Здание суда в Клинтоне - большой, кирпичный дом с каменными наличниками на окнах - с утра было битком набито людьми. Разбиралось нашумевшее дело Моффета.
Обвинитель Линдер произнёс почти часовую речь. Он подвёл итог всем обстоятельствам дела. Молодой Моффет, по его словам, был человеком без чести и совести. Он взял в долг у своего соседа Тойнби восемьсот долларов, не зная, как их вернуть. Он присвоил себе шестьдесят акров земли, которые, как выяснилось, принадлежат по праву тому же Тойнби. Пользуясь добротой и уступчивостью своих соседей, он вёл хозяйство на чужой земле и на чужие деньги. Когда его разоблачили власти штата Иллинойс, он застрелил землемера Ярборо, отца троих детей, и утопил тело в проруби…
Линкольн сидел, скорчившись, в кресле. Его длинные ноги были скрещены, руки засунуты в карманы, голова с жёсткими, взъерошенными волосами была опущена на грудь, на лбу резко обозначились морщины. Его тяжёлый подбородок выглядел ещё длиннее, чем обычно. Иногда он поднимал голову, шептал два-три слова своему помощнику и снова как будто засыпал.

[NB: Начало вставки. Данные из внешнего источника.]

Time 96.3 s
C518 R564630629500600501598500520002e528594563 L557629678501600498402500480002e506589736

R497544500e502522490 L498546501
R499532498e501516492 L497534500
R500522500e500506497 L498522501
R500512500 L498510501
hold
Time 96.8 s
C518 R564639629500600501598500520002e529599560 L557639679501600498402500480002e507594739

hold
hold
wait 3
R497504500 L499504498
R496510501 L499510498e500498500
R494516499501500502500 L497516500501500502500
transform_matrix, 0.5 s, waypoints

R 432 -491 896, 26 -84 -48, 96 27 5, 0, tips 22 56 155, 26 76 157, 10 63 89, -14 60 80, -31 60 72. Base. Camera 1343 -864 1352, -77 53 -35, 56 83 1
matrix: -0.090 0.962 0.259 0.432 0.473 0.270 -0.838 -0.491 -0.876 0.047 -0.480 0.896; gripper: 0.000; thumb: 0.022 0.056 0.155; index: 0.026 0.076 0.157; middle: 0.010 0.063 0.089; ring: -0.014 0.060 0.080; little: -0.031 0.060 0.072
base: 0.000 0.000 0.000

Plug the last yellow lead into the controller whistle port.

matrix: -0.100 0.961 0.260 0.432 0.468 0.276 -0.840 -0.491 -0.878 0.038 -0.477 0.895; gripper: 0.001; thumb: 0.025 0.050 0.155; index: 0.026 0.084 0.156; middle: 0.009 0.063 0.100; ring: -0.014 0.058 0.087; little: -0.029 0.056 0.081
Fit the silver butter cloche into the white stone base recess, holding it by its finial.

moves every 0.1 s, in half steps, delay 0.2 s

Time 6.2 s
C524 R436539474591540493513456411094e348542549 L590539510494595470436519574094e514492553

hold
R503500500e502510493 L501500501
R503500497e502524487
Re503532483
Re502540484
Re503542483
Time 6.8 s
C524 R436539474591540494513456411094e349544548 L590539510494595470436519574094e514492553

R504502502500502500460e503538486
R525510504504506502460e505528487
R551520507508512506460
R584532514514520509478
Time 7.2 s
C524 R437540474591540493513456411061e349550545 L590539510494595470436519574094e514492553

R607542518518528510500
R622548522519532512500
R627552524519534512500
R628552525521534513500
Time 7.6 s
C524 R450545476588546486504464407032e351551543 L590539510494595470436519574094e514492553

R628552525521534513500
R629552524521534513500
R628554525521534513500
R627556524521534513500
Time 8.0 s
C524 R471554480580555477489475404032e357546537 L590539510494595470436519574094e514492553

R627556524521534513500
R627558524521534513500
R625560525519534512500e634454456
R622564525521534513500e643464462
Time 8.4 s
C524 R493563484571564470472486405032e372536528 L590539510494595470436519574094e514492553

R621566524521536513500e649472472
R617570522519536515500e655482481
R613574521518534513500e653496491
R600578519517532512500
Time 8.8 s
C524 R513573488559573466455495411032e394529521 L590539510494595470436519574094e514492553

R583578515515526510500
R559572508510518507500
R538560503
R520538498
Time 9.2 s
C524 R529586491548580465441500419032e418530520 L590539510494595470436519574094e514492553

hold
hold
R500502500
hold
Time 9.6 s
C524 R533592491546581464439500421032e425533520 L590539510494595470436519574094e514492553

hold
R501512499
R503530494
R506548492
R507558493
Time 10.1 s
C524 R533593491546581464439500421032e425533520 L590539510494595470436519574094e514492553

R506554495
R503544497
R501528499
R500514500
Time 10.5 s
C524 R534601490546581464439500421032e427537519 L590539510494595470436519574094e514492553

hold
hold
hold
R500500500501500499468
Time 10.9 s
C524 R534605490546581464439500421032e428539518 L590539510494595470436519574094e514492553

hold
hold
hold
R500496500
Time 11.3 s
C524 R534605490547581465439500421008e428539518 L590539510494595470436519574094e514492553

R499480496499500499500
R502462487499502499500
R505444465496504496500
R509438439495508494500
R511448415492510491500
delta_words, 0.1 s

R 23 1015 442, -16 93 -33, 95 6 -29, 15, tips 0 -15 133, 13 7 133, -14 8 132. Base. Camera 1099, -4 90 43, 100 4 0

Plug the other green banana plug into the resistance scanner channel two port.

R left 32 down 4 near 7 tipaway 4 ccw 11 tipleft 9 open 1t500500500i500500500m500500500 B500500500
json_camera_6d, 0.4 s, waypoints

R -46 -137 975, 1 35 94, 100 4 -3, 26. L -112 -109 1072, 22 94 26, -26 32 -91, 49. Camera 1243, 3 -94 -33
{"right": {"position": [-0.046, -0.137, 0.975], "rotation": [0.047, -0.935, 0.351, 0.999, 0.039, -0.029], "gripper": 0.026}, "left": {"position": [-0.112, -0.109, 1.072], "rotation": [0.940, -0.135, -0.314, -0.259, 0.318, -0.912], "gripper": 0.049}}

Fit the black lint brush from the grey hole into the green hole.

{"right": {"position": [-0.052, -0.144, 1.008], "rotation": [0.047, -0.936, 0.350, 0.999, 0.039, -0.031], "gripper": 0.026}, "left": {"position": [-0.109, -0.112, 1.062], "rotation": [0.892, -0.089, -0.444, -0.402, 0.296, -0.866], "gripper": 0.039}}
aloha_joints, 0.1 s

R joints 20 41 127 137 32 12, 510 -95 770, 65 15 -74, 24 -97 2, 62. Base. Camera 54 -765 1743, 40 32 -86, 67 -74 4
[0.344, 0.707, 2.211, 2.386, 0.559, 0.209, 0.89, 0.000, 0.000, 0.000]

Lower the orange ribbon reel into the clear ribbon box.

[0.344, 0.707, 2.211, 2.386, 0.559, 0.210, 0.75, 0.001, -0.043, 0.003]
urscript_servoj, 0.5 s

- Посмотрите на обвиняемого! - воскликнул Линдер. - На суде, где решается вопрос о его жизни, он сидит и небрежно перелистывает страницы законов окровавленными руками убийцы! У него лицо убийцы, самоуверенность убийцы, хватка убийцы…
Линкольн поднял голову. Лицо его засветилось улыбкой.
- Минуточку, уважаемый коллега! - произнёс он спокойно. - Тот, на кого вы указываете, - мой помощник, адвокат-защитник мистер Ро́зетт. Обвиняемый сидит дальше. Это вон тот юноша с симпатичным лицом.
В публике пронёсся смех. Судья Дэвис угрожающе застучал молотком. Линдер побагровел и стал лихорадочно пить воду.